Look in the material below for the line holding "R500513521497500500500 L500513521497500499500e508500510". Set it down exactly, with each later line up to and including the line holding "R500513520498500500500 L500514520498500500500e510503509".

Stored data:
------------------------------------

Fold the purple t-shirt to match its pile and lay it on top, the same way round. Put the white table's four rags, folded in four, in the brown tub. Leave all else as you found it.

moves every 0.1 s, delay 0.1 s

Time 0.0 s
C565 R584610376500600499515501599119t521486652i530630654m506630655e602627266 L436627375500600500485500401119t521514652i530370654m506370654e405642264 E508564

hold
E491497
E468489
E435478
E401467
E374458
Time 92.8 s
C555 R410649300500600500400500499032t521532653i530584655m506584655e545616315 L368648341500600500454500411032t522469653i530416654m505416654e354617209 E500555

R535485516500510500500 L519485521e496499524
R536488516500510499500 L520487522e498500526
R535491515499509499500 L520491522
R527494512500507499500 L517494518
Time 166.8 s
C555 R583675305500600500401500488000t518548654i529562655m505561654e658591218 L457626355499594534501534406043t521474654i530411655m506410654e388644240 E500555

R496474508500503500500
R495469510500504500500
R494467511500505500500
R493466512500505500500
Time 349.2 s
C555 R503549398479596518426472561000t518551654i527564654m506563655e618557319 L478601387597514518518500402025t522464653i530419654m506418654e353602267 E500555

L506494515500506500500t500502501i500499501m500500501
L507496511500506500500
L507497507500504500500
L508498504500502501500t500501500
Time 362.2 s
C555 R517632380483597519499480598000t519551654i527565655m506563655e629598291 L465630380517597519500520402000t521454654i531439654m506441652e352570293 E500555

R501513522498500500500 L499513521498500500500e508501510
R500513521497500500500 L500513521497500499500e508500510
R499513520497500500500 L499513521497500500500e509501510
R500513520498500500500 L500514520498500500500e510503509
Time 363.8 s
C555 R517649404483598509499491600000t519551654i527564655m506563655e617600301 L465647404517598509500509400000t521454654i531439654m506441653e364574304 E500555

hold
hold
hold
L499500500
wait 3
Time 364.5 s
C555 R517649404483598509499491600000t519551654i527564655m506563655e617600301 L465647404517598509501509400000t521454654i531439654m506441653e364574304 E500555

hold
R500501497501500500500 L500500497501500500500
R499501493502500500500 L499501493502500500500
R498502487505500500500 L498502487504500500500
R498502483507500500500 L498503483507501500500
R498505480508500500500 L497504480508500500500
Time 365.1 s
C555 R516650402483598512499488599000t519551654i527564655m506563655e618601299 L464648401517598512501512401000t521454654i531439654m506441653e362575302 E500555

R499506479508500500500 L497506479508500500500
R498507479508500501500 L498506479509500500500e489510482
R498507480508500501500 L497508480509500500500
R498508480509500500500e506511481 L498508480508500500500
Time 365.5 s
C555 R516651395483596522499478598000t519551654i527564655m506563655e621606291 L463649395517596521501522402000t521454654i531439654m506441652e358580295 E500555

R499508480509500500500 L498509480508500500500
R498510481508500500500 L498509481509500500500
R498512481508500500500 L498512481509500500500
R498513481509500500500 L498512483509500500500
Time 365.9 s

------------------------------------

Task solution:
R500513521497500500500 L500513521497500499500e508500510
R499513520497500500500 L499513521497500500500e509501510
R500513520498500500500 L500514520498500500500e510503509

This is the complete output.